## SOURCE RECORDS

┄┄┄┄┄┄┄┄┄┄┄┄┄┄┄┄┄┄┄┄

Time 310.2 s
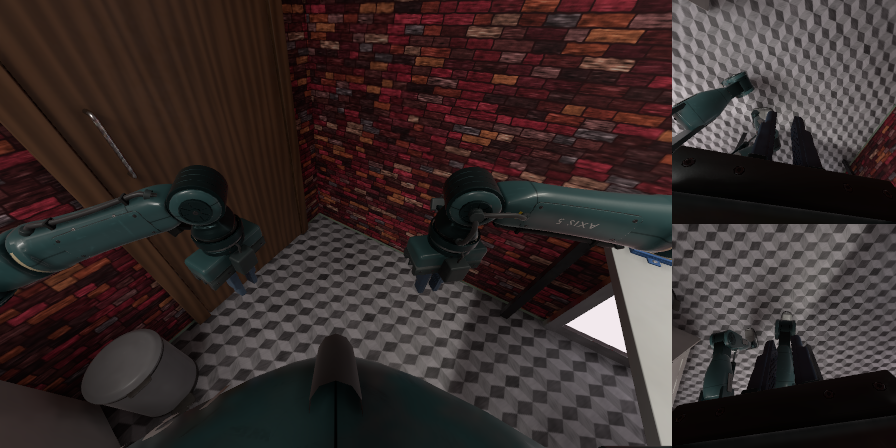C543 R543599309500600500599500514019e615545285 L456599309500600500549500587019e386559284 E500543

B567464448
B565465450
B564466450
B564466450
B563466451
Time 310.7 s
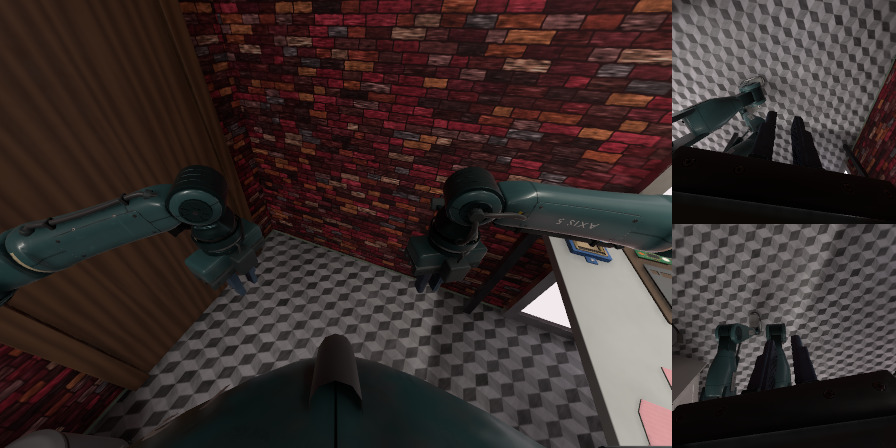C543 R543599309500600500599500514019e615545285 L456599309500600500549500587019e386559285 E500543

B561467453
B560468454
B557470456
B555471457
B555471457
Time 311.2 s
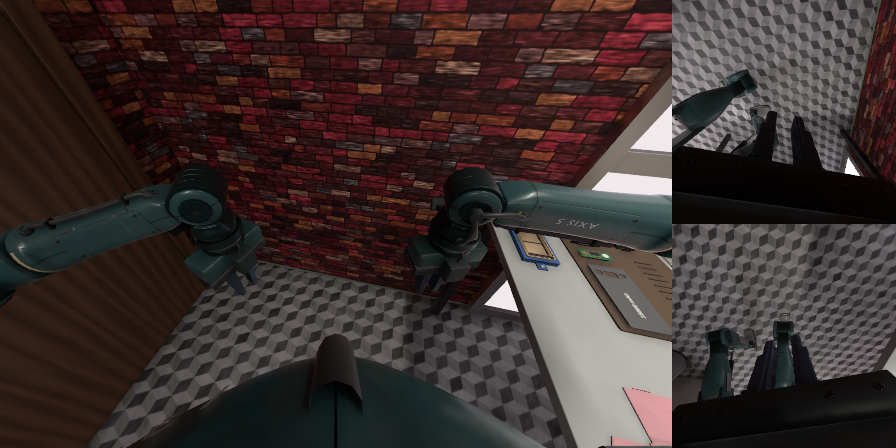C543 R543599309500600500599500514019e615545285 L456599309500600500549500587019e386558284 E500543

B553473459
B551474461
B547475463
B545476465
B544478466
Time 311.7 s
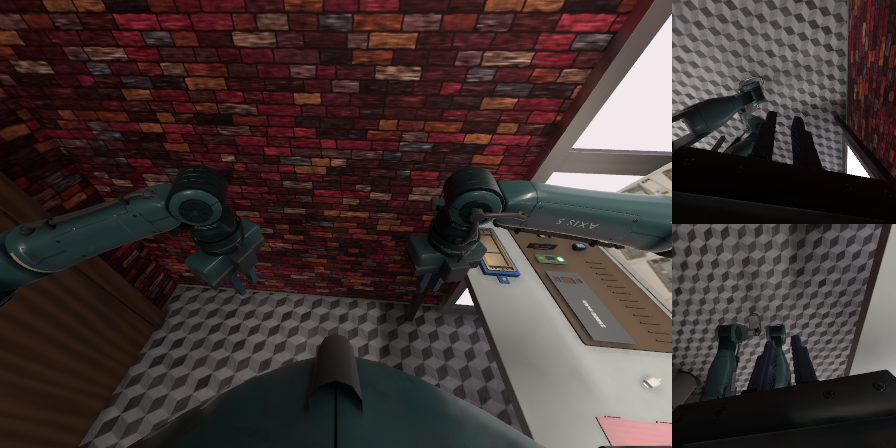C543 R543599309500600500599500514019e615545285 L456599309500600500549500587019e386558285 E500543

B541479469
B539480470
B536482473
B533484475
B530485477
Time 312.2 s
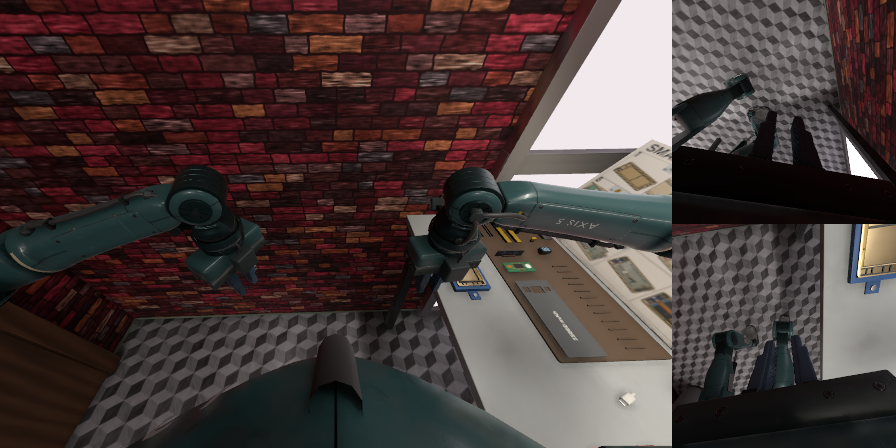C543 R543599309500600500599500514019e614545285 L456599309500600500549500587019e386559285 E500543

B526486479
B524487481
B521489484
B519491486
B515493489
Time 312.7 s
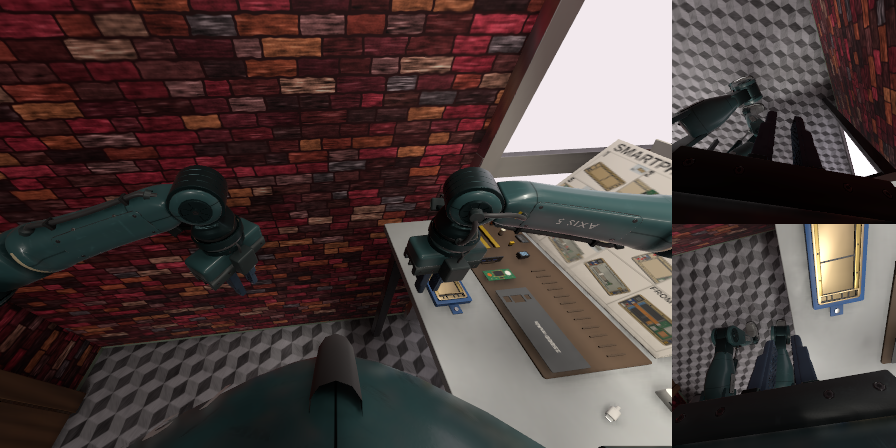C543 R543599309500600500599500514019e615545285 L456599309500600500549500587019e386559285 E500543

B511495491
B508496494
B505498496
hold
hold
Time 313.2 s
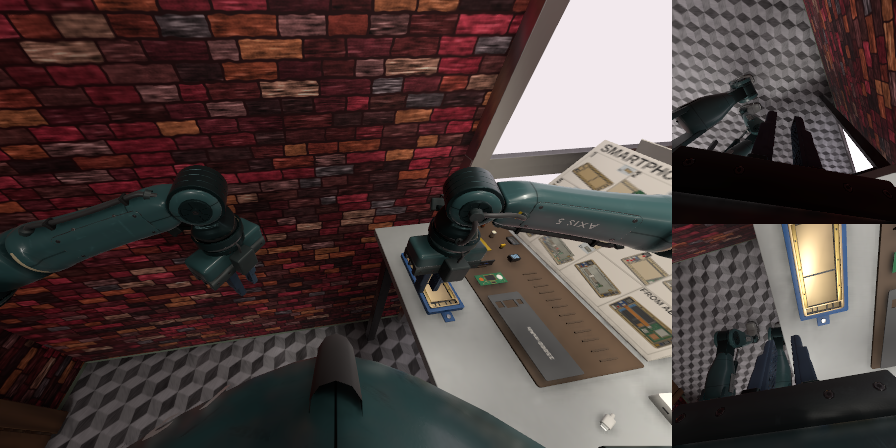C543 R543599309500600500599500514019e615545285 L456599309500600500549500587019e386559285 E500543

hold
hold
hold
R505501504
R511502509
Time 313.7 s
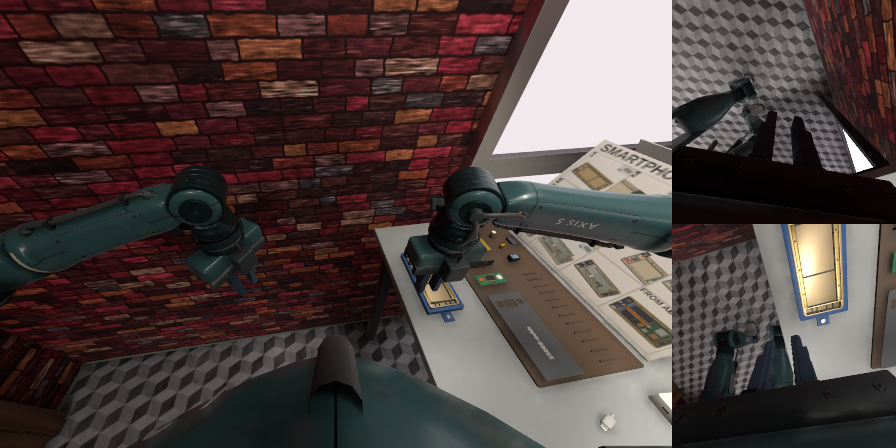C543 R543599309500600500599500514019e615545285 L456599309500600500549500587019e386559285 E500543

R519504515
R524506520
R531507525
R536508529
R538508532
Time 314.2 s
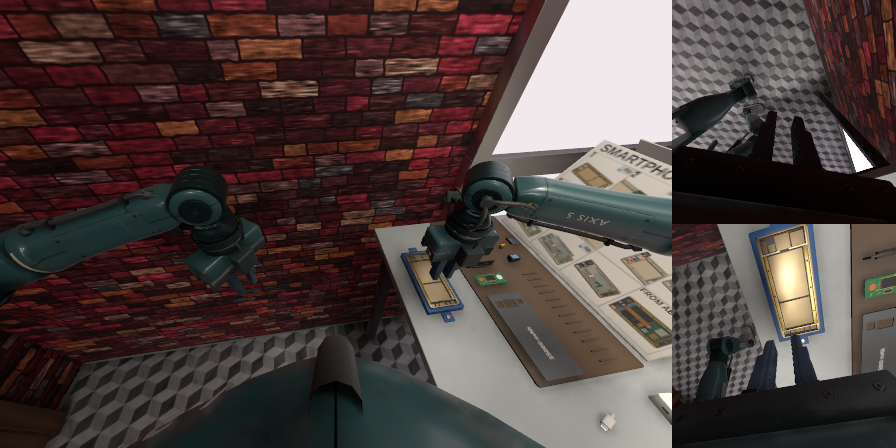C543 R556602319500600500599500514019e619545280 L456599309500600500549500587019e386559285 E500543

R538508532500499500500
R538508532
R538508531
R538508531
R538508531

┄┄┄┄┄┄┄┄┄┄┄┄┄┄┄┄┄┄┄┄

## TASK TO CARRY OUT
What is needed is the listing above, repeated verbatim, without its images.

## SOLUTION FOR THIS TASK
Time 310.2 s
C543 R543599309500600500599500514019e615545285 L456599309500600500549500587019e386559284 E500543

B567464448
B565465450
B564466450
B564466450
B563466451
Time 310.7 s
C543 R543599309500600500599500514019e615545285 L456599309500600500549500587019e386559285 E500543

B561467453
B560468454
B557470456
B555471457
B555471457
Time 311.2 s
C543 R543599309500600500599500514019e615545285 L456599309500600500549500587019e386558284 E500543

B553473459
B551474461
B547475463
B545476465
B544478466
Time 311.7 s
C543 R543599309500600500599500514019e615545285 L456599309500600500549500587019e386558285 E500543

B541479469
B539480470
B536482473
B533484475
B530485477
Time 312.2 s
C543 R543599309500600500599500514019e614545285 L456599309500600500549500587019e386559285 E500543

B526486479
B524487481
B521489484
B519491486
B515493489
Time 312.7 s
C543 R543599309500600500599500514019e615545285 L456599309500600500549500587019e386559285 E500543

B511495491
B508496494
B505498496
hold
hold
Time 313.2 s
C543 R543599309500600500599500514019e615545285 L456599309500600500549500587019e386559285 E500543

hold
hold
hold
R505501504
R511502509
Time 313.7 s
C543 R543599309500600500599500514019e615545285 L456599309500600500549500587019e386559285 E500543

R519504515
R524506520
R531507525
R536508529
R538508532
Time 314.2 s
C543 R556602319500600500599500514019e619545280 L456599309500600500549500587019e386559285 E500543

R538508532500499500500
R538508532
R538508531
R538508531
R538508531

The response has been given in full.